B. The Corporation, to the full extent permitted by Section 145 of the DGCL, as amended from time to time, shall indemnify all persons whom it may indemnify pursuant thereto. Expenses (including attorneys' fees) incurred by an officer or director in defending any civil, criminal, administrative, or investigative action, suit or proceeding for which such officer or director may be entitled to indemnification hereunder shall be paid by the Corporation in advance of the final disposition of such action, suit or proceeding upon receipt of an undertaking by or on behalf of such director or officer to repay such amount if it shall ultimately be determined that he is not entitled to be indemnified by the Corporation as authorized hereby.
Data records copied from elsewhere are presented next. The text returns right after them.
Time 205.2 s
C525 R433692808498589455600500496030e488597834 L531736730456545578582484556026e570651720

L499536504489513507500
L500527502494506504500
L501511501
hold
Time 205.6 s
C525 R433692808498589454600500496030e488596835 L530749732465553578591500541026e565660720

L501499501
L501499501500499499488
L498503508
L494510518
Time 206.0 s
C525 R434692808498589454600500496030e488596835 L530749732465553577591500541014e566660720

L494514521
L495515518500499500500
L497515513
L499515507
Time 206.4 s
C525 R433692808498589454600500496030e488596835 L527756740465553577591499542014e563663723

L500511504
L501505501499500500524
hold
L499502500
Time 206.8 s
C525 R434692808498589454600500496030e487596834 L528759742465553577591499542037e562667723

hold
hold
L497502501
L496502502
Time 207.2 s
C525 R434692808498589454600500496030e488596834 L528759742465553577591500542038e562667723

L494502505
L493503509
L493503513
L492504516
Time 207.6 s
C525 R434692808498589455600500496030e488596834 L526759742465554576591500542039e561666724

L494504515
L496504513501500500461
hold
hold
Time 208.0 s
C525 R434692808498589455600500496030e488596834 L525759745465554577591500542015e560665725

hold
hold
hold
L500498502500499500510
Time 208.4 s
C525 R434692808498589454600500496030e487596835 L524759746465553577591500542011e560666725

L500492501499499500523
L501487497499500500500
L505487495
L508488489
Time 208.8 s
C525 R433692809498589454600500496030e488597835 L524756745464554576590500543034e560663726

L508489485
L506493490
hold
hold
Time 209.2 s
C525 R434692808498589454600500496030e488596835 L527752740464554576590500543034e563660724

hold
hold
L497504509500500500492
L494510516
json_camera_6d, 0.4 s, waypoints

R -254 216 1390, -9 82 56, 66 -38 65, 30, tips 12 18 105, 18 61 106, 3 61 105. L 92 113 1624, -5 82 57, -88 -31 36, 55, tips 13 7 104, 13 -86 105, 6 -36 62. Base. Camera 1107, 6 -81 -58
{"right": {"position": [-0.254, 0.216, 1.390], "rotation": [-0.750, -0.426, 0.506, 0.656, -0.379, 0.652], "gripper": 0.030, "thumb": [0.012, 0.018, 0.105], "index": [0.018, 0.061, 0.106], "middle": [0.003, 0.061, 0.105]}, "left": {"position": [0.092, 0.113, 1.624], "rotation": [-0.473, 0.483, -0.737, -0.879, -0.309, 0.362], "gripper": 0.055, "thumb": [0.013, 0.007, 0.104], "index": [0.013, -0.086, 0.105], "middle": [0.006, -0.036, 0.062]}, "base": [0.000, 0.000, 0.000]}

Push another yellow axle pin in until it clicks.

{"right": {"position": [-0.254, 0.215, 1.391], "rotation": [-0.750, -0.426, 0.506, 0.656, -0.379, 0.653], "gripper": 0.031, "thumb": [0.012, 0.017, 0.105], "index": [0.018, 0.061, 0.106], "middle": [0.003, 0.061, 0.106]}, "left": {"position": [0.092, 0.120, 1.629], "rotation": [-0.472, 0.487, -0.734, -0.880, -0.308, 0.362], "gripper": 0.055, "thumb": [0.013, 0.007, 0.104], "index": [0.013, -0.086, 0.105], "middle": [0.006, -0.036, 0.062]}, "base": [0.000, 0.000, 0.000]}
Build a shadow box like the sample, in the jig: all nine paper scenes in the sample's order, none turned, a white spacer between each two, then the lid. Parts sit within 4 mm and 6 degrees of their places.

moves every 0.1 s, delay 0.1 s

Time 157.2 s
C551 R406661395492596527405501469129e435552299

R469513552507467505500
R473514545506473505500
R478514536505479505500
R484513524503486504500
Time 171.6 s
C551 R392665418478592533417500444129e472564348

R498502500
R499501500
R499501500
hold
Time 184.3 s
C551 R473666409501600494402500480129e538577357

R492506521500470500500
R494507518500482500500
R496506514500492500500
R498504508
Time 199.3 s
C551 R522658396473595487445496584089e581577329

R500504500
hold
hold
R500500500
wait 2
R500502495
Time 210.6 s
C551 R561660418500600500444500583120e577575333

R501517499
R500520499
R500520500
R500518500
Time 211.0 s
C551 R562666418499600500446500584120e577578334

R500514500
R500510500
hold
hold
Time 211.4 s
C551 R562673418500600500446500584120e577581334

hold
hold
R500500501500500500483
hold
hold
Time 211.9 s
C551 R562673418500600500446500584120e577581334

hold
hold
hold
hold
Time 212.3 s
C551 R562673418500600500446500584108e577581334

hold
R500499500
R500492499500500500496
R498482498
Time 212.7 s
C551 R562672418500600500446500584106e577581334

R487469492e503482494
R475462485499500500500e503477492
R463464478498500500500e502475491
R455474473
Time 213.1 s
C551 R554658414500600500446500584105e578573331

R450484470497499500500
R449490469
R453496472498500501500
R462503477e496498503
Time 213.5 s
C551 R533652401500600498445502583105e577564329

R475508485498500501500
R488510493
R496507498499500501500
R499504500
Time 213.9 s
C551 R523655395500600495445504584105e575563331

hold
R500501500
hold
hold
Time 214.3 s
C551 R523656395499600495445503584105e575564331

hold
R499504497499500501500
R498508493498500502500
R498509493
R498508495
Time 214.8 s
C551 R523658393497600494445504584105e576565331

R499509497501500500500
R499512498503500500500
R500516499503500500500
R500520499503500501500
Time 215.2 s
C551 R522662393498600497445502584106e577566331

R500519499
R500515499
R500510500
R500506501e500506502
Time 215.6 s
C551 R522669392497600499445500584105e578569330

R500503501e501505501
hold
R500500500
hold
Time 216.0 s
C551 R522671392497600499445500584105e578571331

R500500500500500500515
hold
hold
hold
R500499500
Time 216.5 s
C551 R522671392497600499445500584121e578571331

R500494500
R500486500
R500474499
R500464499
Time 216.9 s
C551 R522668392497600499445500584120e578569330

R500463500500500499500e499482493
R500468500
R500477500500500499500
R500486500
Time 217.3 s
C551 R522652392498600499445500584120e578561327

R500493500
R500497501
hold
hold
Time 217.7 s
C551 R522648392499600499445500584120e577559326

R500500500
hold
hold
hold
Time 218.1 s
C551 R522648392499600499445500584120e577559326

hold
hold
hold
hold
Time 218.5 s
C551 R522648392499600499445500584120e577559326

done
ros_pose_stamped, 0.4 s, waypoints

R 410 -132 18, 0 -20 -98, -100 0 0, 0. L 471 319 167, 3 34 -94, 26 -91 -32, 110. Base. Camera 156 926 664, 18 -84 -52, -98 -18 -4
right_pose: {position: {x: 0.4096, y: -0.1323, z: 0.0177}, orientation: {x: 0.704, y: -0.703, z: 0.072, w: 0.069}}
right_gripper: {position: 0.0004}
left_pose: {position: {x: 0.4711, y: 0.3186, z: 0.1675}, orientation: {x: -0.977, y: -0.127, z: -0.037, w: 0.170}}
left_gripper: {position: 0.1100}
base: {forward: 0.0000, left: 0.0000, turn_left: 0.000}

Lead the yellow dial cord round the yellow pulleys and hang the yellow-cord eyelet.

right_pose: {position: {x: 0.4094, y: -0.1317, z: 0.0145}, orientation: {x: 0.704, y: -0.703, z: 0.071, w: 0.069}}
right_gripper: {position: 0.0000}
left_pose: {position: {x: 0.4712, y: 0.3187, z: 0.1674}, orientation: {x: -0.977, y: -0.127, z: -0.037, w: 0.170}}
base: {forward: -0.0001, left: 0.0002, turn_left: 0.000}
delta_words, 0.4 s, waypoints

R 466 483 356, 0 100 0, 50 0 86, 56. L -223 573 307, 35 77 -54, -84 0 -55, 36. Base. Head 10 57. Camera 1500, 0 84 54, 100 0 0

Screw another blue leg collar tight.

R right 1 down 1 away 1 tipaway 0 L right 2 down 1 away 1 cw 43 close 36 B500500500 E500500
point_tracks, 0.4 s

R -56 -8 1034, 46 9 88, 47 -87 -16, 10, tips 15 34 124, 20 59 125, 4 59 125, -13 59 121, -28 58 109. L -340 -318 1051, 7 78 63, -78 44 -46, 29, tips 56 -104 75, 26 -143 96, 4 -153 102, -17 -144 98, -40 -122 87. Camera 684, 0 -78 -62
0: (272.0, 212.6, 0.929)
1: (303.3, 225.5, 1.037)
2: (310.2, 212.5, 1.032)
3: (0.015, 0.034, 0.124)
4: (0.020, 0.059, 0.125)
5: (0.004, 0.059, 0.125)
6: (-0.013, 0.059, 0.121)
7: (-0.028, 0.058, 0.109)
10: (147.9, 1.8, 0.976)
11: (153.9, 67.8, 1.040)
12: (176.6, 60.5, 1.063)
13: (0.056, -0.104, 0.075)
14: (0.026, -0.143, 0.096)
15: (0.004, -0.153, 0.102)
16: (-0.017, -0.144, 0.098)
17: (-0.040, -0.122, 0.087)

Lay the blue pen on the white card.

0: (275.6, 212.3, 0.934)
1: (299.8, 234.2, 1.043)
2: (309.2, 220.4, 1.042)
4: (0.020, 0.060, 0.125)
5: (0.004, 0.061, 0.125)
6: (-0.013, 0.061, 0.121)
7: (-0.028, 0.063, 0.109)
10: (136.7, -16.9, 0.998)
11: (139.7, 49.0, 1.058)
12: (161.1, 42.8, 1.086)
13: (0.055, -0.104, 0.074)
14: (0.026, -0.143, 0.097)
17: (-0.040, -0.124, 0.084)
EIGHTH: Whenever a compromise or arrangement is proposed between this Corporation and its creditors or any class of them and/or between this Corporation and its stockholders or any class of them, any court of equitable jurisdiction within the State of Delaware may, on the application in a summary way of this Corporation or of any creditor or stockholder thereof or on the application of any receiver or receivers appointed for this Corporation under Section 291 of Title 8 of the Delaware Code or on the application of trustees in dissolution or of any receiver or receivers appointed for this Corporation under Section 279 of Title 8 of the Delaware Code order a meeting of the creditors or class of creditors, and/or of the stockholders or class of stockholders of this Corporation, as the case may be, to be summoned in such manner as the said court directs. If a majority in number representing three fourths in value of the creditors or class of creditors, and/or of the stockholders or class of stockholders of this Corporation, as the case may be, agree to any compromise or arrangement and to any reorganization of this Corporation as a consequence of such compromise or arrangement, the said compromise or arrangement and the said reorganization shall, if sanctioned by the court to which the said application has been made, be binding on all the creditors or class of creditors, and/or on all the stockholders or class of stockholders, of this Corporation, as the case may be, and also on this Corporation.
IN WITNESS WHEREOF, the undersigned incorporator has executed this Certificate of Incorporation this 18th day of November, 2015.